After years of losses, Chinese manufacturer Xpeng finally posted a green first quarter. Between price wars and the end of aid, this fragile respite could quickly close.
On paper, it ticked all the boxes of the manufacturer condemned to burn cash for years. Ultra competitive market, price war, massive investments in technology: the Chinese Xpengspecialist in
electric carhas long lost money in each financial year. And yet, at the turn of 2026, a line has finally changed color on its accounts.
After years in the red, the brand has just reached a symbolic milestone: for the first time since its creation,
it announces a profitable quarter. A turnaround based on a surge in sales, better cost control and new revenues in services and technology, but which remains very exposed to the Chinese economic climate. And there, when we look closely at the figures and forecasts for 2026, the balance seems much less comfortable than it appears at first glance.
Xpeng goes green: a first historic net profit
The turning point occurred in the fourth quarter of 2025. Over this period, Xpeng released a net profit 380 million yuan, or around 48 million eurosaccording to its financial results. A year earlier, in the fourth quarter of 2024, the same manufacturer still posted a loss of 1.33 billion yuan, the equivalent of 167 million euros. The contrast is spectacular.
This shift is based on a clear improvement in profitability. The gross margin reached 21.3% in the fourth quarter of 2025, up significantly year-on-year. At the same time, deliveries have exploded: from 141,601 vehicles in 2023 to 429,445 in 2025, an increase of 203%. Over the whole of 2025, turnover jumped by almost 90% compared to 2024. The company, however, remains in deficit for the year: the net loss is limited to 1.14 billion yuan, approximately 143 million euros, compared to 5.79 billion yuan, or 728 million euros, in 2024. The trajectory therefore remains negative, but the loss has been divided by more than four in one year, a pace of recovery rarely seen in the sector.

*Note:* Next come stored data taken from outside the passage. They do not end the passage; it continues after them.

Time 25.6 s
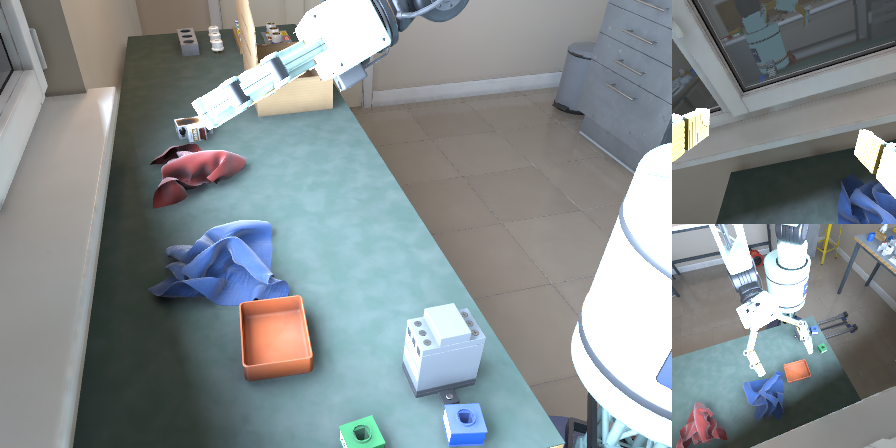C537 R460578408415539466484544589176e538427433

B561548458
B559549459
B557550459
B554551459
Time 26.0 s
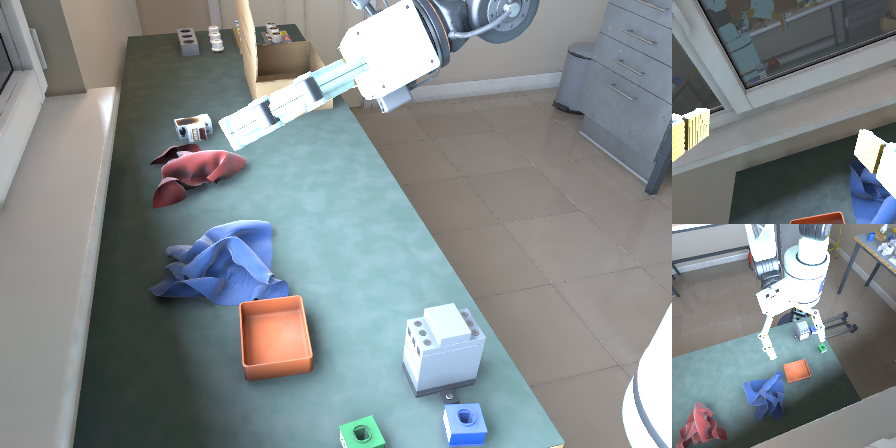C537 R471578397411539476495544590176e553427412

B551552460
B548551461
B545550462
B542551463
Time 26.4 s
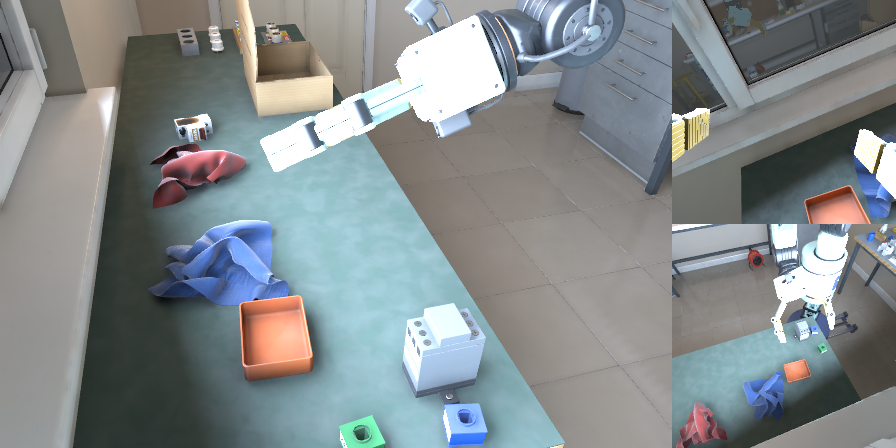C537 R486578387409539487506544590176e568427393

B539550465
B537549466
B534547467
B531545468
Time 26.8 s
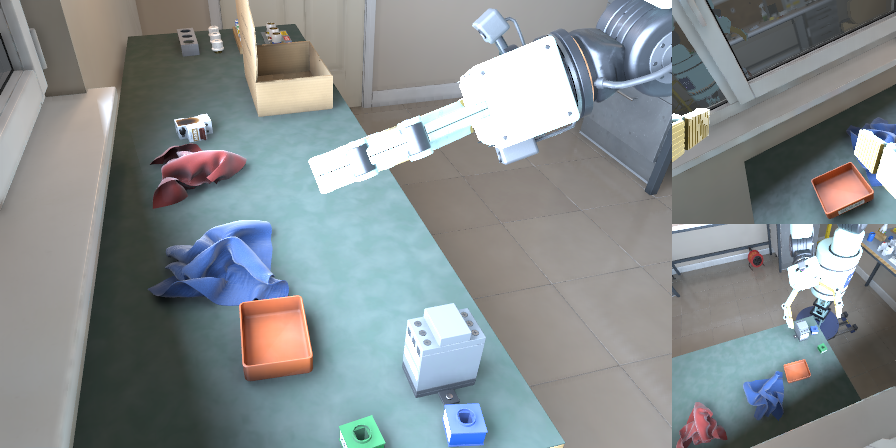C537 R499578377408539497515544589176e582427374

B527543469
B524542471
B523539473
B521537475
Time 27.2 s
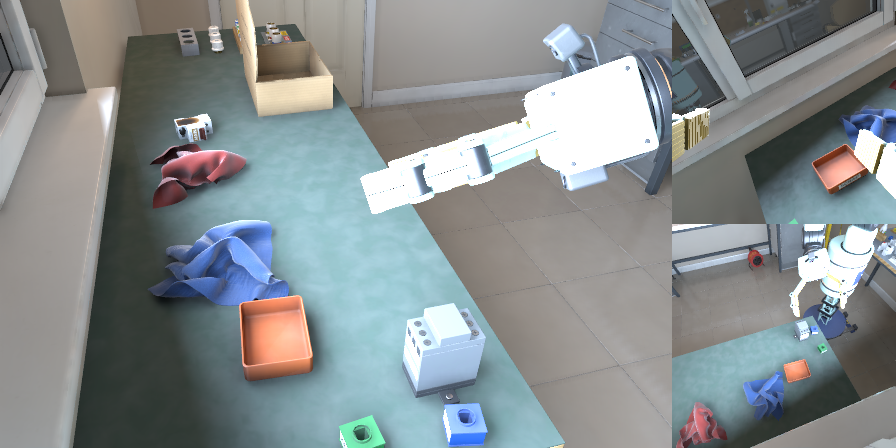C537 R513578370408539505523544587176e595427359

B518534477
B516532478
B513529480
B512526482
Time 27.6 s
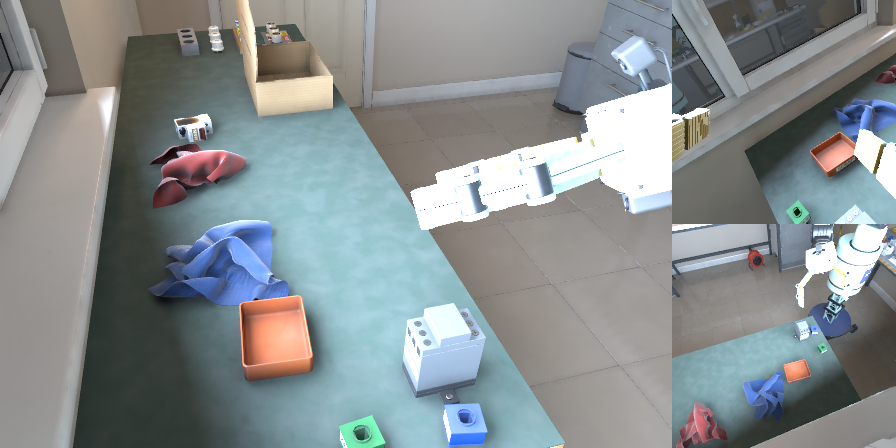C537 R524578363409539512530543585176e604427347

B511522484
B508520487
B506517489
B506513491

Profitability still fragile, under pressure in China and Europe
Behind this spectacular rise, several levers appear in the accounts. The explosion in volumes allows for economies of scale and better utilization of factories, which reduces the unit cost of cars. The brand is also talking about a more aggressive pricing strategy on its domestic market, facing intense local competition. Added to this are efforts on industrial costs and the rise of ancillary activities, such as services and technology. Revenues linked to these services, but also to technological licenses granted to other manufacturers, increased significantly in 2025.
According to public data, licensing agreements have already generated more than 1.7 billion yuan in revenue, or around 215 million euros, over the year. Enough to attract the attention of partners like Volkswagen, with whom Xpeng has signed an industrial partnership. The Jefferies bank, cited by Investing.com, did not hesitate to describe Xpeng as the bank’s “preferred manufacturer”.
2026 prospects under pressure despite an offensive in Europe
For 2026, the picture is much less linear. In China, the end of certain public subsidies for electric vehicles is weighing on demand. The price war between local players compresses margins, even for those who are just starting to taste profitability.
Xpeng is targeting between 61,000 and 66,000 deliveries in the first quarter of 2026, which would represent a drop of around 30% compared to the same period a year earlier. A decline which reminds us to the extent to which the financial balance just achieved can quickly be called into question if volumes decline or if discounts multiply.
In Europe, however, the brand is advancing its pawns. Models destined for our continent are assembled at Magna Steyr in Graz, Austria, which avoids European customs duties. In France, Xpeng has already relied on a network of around 70 dealerships in 2025, for just over 3,300 registrations and an average network profitability close to 0.5%. The stated objective is to reach around a hundred points of sale and around 6,000 registrations in 2026. For French motorists, this translates into an additional offer of electric SUVs and sedans, with prices that are often aggressive compared to historic brands, in a context where each new profitable player makes the competition even keener.